Kecerdasan adalah anugerah dan karunia Allah yang diberikan kepada hambanya sebagai nikmat yang sangat besar. Di antara hal-hal yang menunjukkan kecerdasannya: Kemampuannya menghafal Al-Qur’an di luar kepala pada usianya yang masih belia, tujuh tahun, Cepatnya menghafal kitab Hadits Al Muwathta’ karya Imam Darul Hijrah, Imam Malik bin Anas pada usia sepuluh tahun, Rekomendasi para ulama sezamannya atas kecerdasannya, hingga ada yang mengatakan bahwa ia belum pernah melihat manusia yang lebih cerdas dari Imam Asy-Syafi`i.,Beliau diberi wewenang berfatawa pada umur 15 tahun.

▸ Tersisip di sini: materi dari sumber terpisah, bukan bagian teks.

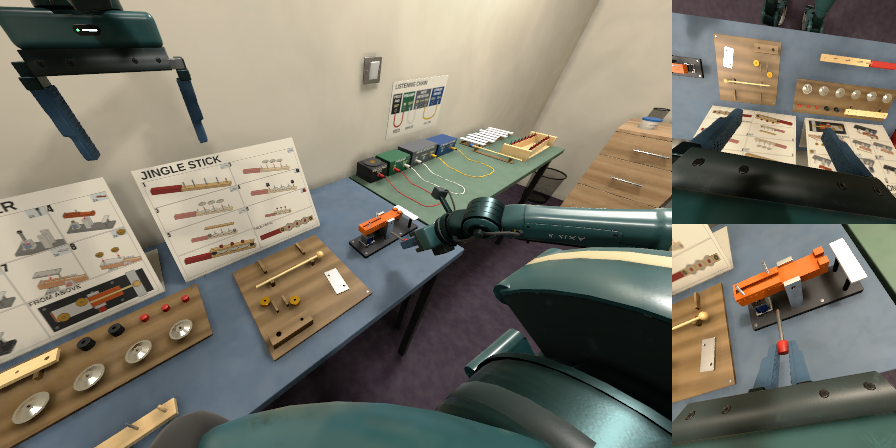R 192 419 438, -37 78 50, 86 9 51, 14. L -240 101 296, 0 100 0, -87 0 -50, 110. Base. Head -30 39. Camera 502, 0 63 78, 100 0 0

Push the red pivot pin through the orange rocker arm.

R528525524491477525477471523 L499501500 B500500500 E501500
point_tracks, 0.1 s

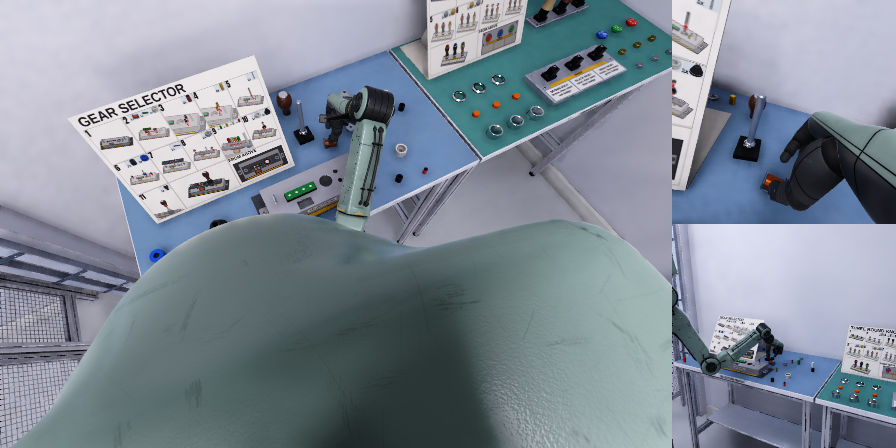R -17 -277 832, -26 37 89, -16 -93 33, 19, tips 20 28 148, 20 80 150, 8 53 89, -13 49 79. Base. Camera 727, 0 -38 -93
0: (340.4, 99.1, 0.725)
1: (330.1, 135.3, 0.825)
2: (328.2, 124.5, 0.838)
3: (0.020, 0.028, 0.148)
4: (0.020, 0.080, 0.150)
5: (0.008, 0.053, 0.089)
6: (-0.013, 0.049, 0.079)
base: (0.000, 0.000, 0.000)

Saat memasuki usia sepuluh tahun, sang ibu khawatir bila nasab mulia anaknya pudar. Maka dibawalah si anak menuju Makkah agar menapak kehidupan di tengah-tengah keluarga ayahnya dari Kabilah Quraisy. Kegemaran beliau pun tertuju pada dua hal: memanah dan menuntut ilmu. Dalam hal memanah beliau sangat giat berlatih, hingga dari sepuluh sasaran bidik, sembilan atau bahkan semuanya dapat dibidiknya dengan baik. Tak ayal bila kemudian unggul atas kawan-kawan sebayanya. Dalam hal menuntut ilmu pun tak kalah giatnya, sampai-sampai salah seorang dari kerabat ayahnya mengatakan: “Janganlah engkau terburu menuntut ilmu, sibukkanlah dirimu dengan hal-hal yang bermanfaat (bekerja)!” Namun kata-kata tersebut tak berpengaruh sedikitpun pada diri Asy-Syafi’i. Bahkan kelezatan hidup beliau justru didapat pada ilmu dan menuntut ilmu, hingga akhirnya Allah Subhanahu wa Ta’ala karuniakan kepada beliau ilmu yang luas. (Tawalit Ta’sis Bima’ali Ibni Idris hal. 51-52, Manhaj Al-Imam Asy-Syafi’i Fi Itsbatil Akidah, 1/22-23)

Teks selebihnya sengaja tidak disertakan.